Soma Ribek dan Sabuh Mas, kedua rerainan ini adalah ritus bagi masyarakat yang secara sesana merupakan tanggung jawab dari bujangga (sulinggih) dalam memberikan restu. Secara lebih sederhana dapat dimaknai bahwa Soma Ribek sebagai pengingat pentingnya ketahanan pangan dalam kehidupan; “bek” sama dengan penuh (maksudnya penuh akan ketersediaan pangan (tentu juga sandang dan papan). Kemudian Sabuh Mas menandai pentingnya untuk menyimpan harta kekayaan dalam bentuk logam mulia.

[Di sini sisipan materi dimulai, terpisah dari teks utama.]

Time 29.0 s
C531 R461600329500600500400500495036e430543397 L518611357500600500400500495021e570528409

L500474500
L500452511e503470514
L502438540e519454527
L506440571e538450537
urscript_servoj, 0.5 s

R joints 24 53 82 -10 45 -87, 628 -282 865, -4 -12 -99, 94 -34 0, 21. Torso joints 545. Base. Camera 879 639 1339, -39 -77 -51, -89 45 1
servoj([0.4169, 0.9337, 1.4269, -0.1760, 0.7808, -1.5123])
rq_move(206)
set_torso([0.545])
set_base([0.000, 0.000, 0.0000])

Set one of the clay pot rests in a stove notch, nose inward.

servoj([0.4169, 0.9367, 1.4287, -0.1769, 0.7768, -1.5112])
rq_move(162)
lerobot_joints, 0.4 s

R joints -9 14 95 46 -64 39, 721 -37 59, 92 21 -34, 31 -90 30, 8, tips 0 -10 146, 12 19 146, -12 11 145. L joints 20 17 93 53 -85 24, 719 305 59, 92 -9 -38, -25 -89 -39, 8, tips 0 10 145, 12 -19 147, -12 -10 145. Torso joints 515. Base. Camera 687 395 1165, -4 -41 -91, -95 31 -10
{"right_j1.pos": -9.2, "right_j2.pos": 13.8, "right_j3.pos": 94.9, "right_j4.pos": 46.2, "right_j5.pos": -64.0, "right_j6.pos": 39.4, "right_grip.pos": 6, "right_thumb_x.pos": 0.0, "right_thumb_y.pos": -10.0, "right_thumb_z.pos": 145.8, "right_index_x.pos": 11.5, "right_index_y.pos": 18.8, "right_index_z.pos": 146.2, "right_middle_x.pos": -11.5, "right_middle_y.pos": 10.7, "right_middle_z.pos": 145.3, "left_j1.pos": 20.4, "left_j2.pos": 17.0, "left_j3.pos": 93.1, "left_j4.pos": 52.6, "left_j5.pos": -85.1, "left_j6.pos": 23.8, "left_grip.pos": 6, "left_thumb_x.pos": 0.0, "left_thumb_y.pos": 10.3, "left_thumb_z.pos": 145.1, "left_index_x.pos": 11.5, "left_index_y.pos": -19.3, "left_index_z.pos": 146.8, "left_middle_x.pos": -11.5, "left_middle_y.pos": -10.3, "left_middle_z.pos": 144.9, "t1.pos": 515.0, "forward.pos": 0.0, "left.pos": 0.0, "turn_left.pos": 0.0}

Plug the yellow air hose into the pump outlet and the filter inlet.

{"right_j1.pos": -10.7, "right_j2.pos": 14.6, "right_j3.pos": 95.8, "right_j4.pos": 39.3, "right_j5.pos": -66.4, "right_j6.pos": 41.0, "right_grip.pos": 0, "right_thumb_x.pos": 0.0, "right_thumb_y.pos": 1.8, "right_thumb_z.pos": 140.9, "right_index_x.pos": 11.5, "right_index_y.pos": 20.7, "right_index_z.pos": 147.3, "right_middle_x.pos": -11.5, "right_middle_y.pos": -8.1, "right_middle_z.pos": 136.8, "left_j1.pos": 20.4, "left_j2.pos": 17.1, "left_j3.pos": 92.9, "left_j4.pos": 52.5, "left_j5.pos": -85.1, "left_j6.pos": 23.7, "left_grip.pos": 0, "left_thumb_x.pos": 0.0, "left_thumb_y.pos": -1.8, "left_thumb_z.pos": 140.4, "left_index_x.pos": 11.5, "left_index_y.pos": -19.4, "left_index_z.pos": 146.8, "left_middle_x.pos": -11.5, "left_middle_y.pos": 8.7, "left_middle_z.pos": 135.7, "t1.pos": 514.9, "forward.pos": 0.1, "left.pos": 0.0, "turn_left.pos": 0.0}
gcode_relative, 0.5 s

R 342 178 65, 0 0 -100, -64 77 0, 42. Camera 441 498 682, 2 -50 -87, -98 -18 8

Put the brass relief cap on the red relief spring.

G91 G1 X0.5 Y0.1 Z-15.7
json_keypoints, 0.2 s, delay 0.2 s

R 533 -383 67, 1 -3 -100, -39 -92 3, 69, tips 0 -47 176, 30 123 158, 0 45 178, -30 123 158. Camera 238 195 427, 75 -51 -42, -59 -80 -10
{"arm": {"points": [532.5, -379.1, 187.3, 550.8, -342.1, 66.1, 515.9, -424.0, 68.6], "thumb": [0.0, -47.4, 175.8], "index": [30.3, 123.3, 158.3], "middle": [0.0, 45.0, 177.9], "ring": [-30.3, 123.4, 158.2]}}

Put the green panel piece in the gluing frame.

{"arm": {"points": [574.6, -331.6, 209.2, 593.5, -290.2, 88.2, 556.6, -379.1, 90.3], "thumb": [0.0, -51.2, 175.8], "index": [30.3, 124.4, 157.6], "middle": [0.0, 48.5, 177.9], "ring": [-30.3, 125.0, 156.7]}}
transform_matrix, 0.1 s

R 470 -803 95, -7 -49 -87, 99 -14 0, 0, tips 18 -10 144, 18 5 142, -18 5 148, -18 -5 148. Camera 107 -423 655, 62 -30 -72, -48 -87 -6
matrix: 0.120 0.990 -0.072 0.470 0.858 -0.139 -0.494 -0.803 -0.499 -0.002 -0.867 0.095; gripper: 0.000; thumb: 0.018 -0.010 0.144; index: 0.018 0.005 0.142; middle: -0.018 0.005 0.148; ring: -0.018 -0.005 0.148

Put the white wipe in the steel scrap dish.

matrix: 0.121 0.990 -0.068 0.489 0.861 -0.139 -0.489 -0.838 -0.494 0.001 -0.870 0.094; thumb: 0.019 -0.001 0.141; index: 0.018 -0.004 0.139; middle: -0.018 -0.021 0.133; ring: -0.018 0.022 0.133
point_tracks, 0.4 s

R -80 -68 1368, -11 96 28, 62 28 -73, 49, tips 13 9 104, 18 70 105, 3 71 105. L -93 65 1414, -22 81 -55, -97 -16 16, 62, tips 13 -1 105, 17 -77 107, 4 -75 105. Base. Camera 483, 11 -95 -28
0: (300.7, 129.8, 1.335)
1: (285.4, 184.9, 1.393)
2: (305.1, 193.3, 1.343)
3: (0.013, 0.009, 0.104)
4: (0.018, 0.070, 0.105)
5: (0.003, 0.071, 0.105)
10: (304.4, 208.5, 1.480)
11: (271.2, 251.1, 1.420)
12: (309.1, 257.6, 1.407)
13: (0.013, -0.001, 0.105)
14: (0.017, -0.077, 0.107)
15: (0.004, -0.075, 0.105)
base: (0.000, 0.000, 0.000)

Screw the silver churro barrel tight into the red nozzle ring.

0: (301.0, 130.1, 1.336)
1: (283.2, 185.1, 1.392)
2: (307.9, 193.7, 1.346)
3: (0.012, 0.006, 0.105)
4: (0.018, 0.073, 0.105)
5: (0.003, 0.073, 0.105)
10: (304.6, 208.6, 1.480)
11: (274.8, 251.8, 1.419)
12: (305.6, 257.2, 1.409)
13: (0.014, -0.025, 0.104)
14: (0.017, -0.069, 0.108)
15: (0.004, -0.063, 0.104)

Jika seluruh kekayaan dari hasil pengolahan pertanian disimpan dalam bentuk pangan (padi) di (Jineng, Glebeg, Klumpu dll) tentu saja pangan tersebut bisa rusak, karena terlalu lama disimpan atau karena tempat penyimpanan kurang/tidak memadai. Oleh karena itu, sangat penting juga untuk menyimpan logam mulia (disimbolkan dengan emas). Inilah yang bisa sewaktu-waktu dicairkan (Jaman dahulu memaki system barter) untuk memenuhi kebutuhan pangan serta kebutuhan dasar lainnya. Itulah pesan yang bisa diambil dari Soma Ribek dan Sabuh Mas.
Terakhir ada muncul pertanyaan; kenapa pelaksanaan ritus Rerainan ini menjadi bagian dari Pegorsi? Tiada lain karena (syarat) agar terpenuhinya pangan, sandang, dan papan sebagai rangkaian untuk dapat terwujudnya kertha ning jagat (masyarakat yang sejahtera). Mewujudkan kesejahteraan masyarakat ini merupakan tanggung jawab Bujangga (Resi), sebab itu Sang Bujangga juga disebut sebagai Sang Kertha. Ini hendaknya tetap diperhatikan oleh seorang sulinggih Bujangga di Bali, bahwa tanggung jawab Brahmana Bujangga Rsi adalah bagaimana menciptakan dan menjamin kehidupan masyarakat yang sejahtera secara lahir dan batin (raga dan rohani).